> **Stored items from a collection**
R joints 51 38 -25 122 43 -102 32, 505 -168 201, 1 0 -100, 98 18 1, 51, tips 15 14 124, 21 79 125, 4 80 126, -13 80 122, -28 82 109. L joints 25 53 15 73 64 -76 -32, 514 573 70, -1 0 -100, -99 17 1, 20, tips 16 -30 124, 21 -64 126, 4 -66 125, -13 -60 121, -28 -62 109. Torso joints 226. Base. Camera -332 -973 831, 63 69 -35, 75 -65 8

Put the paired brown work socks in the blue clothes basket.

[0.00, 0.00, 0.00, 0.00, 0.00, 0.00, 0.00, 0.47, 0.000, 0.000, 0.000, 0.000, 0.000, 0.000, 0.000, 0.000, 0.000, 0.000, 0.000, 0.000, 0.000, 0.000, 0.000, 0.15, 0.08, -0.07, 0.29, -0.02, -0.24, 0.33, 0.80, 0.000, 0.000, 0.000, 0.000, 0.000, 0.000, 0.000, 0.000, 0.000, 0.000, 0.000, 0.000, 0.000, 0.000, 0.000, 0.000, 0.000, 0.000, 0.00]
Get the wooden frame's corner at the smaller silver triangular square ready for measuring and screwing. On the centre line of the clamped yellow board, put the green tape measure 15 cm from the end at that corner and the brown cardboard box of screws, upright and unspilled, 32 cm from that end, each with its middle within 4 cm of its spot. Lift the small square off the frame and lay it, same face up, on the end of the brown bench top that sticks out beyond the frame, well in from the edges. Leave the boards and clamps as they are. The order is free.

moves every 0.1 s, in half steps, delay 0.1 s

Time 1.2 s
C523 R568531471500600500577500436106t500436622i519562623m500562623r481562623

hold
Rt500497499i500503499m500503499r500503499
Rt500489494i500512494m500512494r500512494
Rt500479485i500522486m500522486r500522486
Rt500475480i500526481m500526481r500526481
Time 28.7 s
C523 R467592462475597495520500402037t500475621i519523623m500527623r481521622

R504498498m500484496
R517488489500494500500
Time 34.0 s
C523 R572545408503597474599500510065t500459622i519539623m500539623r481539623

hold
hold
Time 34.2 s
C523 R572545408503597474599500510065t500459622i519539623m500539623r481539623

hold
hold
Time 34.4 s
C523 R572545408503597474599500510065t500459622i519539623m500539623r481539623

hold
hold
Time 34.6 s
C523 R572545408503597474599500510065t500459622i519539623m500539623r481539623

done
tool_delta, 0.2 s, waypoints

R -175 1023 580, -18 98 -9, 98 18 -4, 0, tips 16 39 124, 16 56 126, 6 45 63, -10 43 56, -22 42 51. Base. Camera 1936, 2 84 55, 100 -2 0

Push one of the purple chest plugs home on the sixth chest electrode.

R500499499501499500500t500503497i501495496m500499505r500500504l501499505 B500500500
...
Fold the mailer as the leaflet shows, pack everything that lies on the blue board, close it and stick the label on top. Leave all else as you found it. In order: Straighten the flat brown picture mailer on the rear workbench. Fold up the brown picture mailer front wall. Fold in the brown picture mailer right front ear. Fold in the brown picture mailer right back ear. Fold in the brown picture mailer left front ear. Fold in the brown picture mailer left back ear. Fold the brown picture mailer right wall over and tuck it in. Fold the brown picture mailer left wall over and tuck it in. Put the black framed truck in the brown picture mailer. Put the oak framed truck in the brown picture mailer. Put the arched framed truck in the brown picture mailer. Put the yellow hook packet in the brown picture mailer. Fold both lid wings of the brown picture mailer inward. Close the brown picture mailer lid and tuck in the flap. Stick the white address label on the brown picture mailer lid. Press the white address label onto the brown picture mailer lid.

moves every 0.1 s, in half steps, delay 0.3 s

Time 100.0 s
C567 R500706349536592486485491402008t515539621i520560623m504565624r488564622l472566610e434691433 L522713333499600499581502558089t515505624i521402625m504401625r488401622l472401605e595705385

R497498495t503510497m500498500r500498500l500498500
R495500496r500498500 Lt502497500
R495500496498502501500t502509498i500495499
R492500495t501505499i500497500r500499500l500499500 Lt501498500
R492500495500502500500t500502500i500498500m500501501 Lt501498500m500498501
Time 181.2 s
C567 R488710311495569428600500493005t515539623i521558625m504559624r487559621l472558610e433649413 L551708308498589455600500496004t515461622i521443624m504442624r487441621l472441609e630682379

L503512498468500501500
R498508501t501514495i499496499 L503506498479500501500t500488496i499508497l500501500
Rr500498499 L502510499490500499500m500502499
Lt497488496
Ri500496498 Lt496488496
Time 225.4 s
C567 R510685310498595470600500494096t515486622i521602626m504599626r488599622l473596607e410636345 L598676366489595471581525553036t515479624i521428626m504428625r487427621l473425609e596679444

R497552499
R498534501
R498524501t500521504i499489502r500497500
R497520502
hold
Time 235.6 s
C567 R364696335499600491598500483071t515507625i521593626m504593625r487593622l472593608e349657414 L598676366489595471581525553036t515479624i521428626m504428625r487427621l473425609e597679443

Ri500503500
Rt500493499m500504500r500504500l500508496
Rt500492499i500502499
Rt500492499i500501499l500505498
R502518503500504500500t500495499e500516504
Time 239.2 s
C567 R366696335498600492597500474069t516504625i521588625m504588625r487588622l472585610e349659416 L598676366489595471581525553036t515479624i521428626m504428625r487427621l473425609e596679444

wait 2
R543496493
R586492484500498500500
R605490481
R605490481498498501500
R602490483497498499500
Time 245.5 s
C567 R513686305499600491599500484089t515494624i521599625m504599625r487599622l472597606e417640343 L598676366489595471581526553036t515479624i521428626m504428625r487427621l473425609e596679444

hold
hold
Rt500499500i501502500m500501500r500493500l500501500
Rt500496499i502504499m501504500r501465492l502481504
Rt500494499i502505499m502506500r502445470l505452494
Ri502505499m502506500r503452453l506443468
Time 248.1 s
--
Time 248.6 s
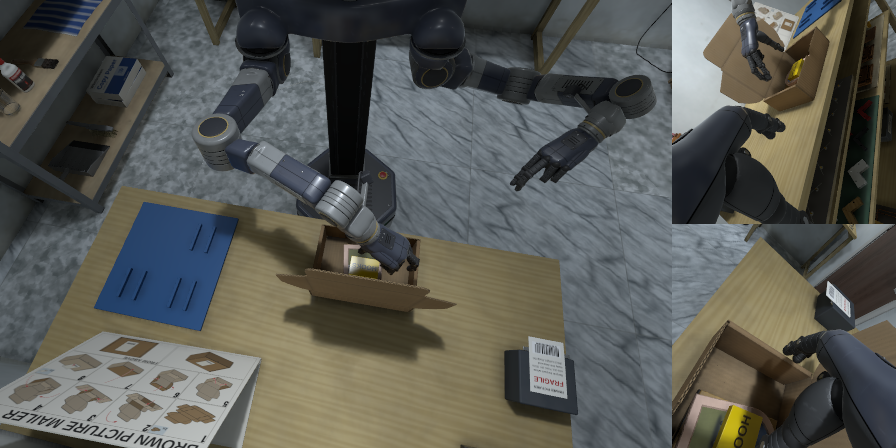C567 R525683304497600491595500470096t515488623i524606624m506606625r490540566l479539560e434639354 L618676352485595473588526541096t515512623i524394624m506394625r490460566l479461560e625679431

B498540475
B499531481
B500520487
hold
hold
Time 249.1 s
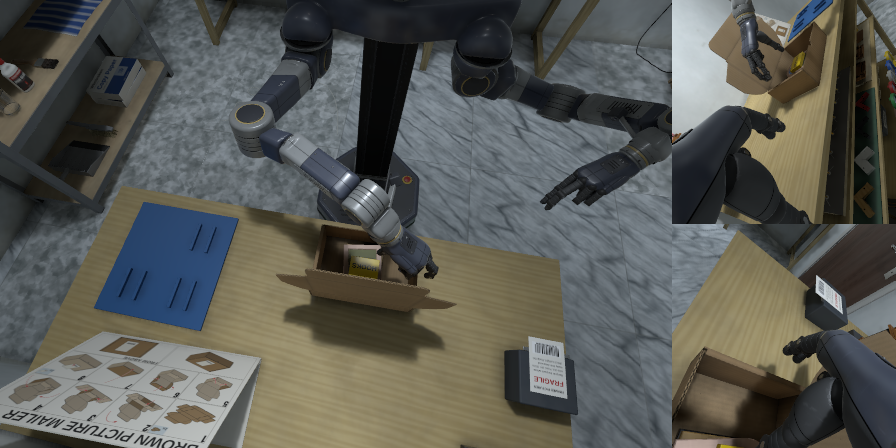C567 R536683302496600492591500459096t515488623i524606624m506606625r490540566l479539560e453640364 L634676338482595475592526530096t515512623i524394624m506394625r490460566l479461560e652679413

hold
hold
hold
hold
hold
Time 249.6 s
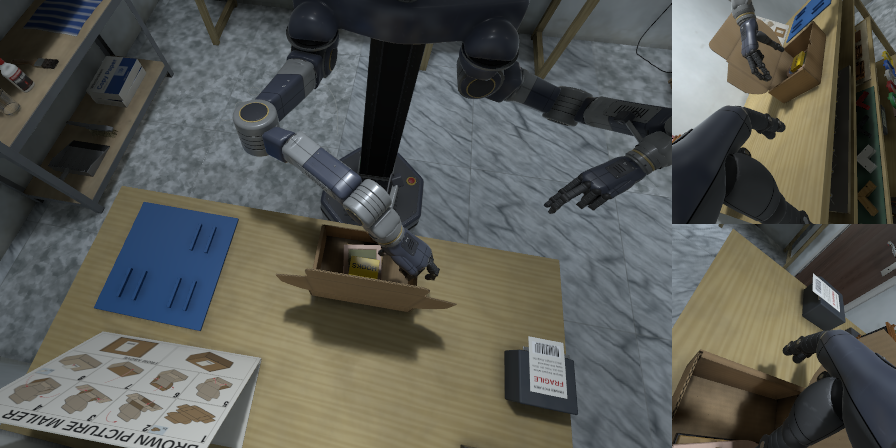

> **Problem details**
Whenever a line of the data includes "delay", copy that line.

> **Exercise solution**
moves every 0.1 s, in half steps, delay 0.1 s
moves every 0.1 s, in half steps, delay 0.3 s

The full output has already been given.